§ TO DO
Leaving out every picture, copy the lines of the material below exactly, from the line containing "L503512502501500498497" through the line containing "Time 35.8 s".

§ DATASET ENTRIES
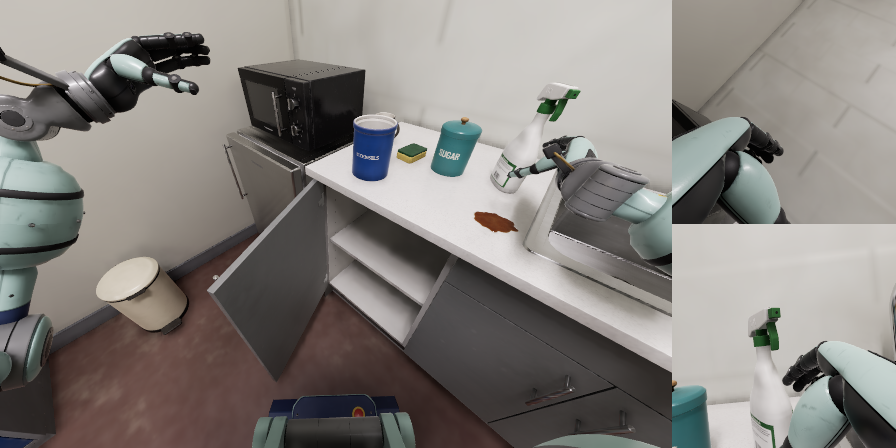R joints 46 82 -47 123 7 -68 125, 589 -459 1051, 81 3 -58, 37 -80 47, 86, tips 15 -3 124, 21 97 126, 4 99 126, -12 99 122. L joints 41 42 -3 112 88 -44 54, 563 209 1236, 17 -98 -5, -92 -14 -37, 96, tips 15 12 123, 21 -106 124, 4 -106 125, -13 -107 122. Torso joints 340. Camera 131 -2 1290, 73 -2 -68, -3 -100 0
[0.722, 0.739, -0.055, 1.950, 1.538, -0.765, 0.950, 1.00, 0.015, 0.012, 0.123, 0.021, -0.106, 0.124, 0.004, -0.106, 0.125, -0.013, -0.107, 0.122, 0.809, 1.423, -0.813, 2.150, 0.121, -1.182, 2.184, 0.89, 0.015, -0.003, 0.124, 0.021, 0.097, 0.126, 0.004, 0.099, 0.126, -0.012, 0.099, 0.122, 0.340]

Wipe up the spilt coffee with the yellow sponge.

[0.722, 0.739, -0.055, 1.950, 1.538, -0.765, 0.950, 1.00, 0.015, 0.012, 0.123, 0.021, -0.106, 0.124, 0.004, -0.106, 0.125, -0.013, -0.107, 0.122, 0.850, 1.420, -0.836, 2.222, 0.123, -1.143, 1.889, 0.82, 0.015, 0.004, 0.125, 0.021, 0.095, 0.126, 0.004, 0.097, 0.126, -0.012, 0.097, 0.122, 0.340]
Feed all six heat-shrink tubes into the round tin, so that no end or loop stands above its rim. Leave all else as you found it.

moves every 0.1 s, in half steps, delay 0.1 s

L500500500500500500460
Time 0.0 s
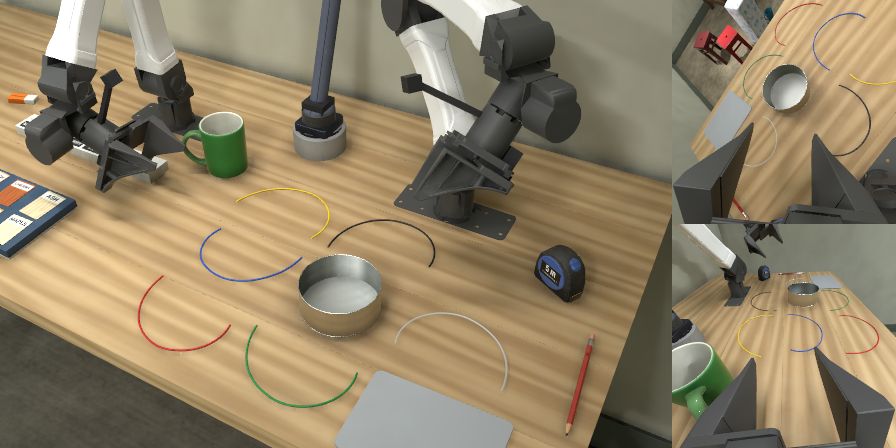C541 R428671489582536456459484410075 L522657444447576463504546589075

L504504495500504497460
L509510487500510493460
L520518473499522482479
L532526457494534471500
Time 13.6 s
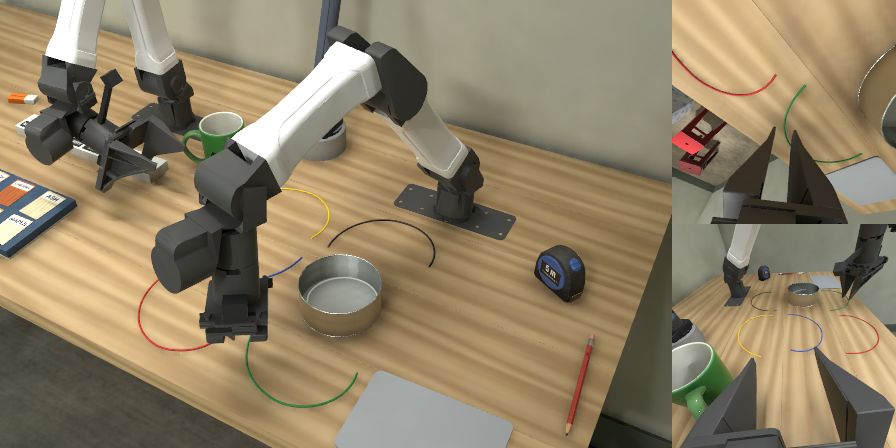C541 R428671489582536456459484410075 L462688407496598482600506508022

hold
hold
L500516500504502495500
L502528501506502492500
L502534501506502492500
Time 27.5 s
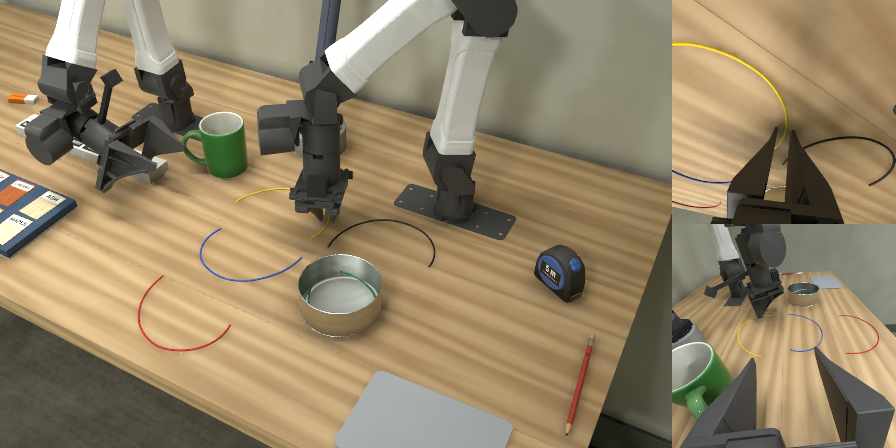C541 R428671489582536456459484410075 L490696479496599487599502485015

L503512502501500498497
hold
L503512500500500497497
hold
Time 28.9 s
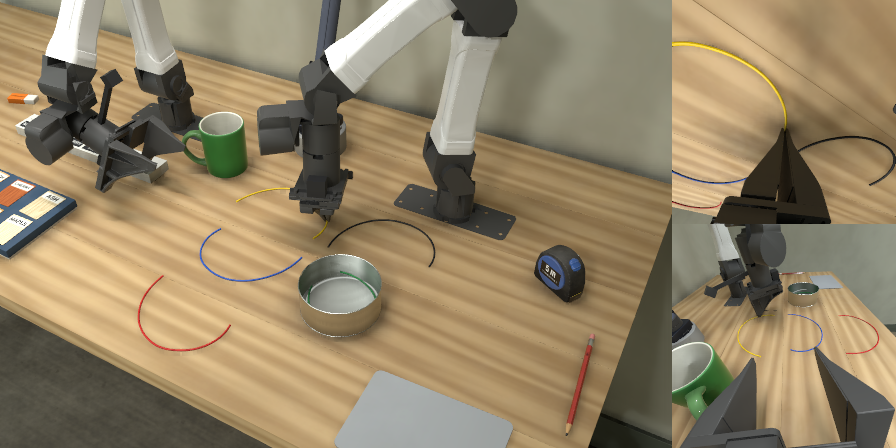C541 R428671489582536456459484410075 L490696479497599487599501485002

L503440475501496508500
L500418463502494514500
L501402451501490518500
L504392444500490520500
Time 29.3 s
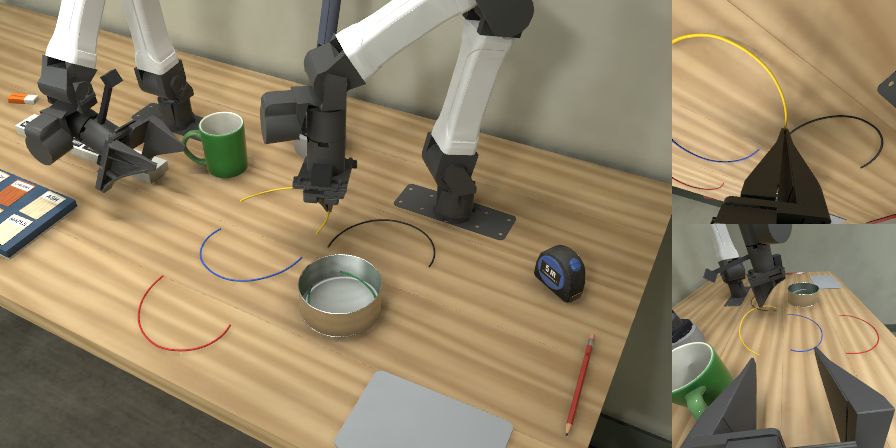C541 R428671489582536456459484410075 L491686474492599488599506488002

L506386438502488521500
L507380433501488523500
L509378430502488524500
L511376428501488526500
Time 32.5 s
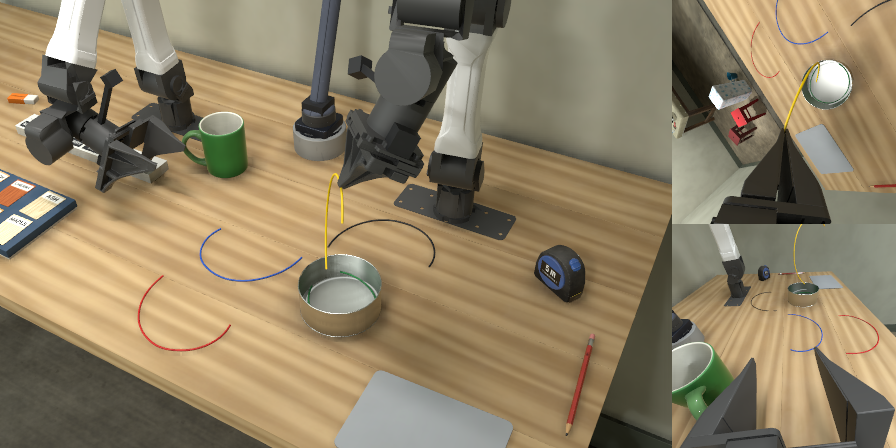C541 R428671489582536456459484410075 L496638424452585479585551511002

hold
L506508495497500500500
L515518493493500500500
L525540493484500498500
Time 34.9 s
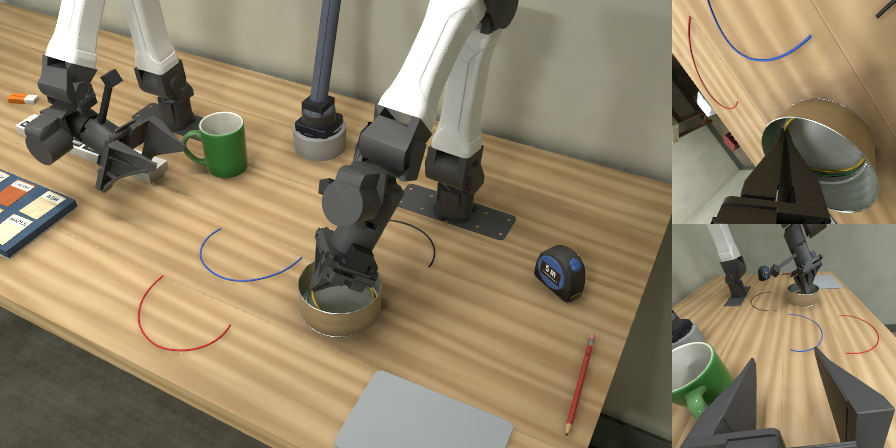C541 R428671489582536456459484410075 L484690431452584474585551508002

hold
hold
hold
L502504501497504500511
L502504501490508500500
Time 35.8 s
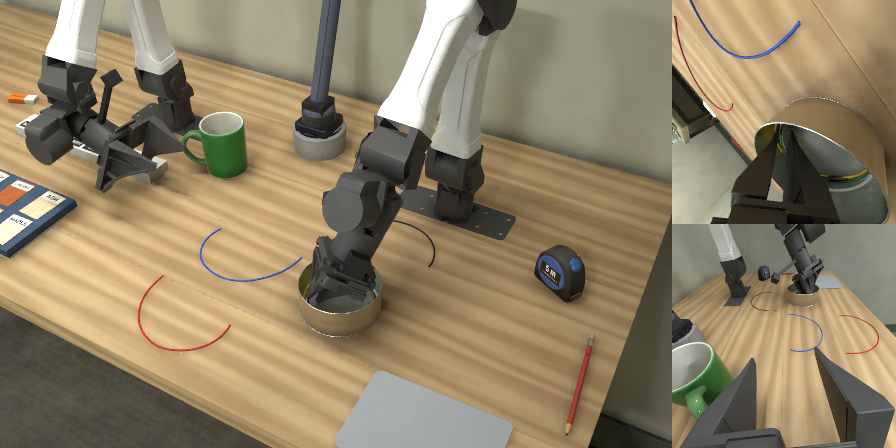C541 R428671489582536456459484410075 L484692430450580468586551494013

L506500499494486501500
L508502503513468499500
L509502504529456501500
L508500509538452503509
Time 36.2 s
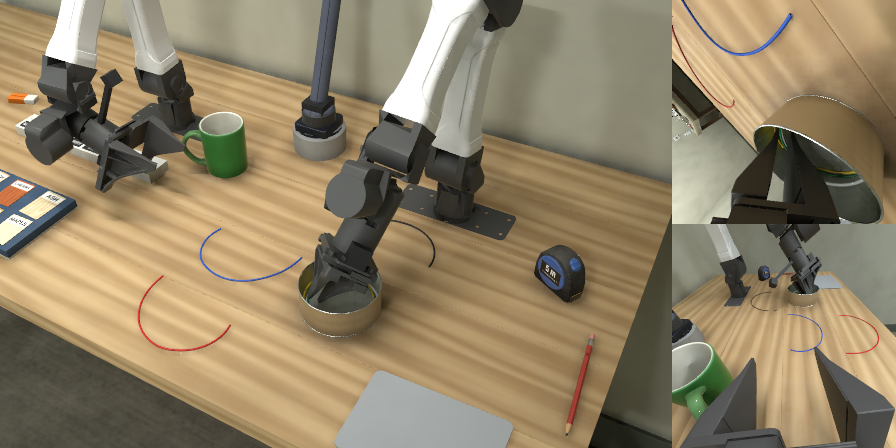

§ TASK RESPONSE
L503512502501500498497
hold
L503512500500500497497
hold
Time 28.9 s
C541 R428671489582536456459484410075 L490696479497599487599501485002

L503440475501496508500
L500418463502494514500
L501402451501490518500
L504392444500490520500
Time 29.3 s
C541 R428671489582536456459484410075 L491686474492599488599506488002

L506386438502488521500
L507380433501488523500
L509378430502488524500
L511376428501488526500
Time 32.5 s
C541 R428671489582536456459484410075 L496638424452585479585551511002

hold
L506508495497500500500
L515518493493500500500
L525540493484500498500
Time 34.9 s
C541 R428671489582536456459484410075 L484690431452584474585551508002

hold
hold
hold
L502504501497504500511
L502504501490508500500
Time 35.8 s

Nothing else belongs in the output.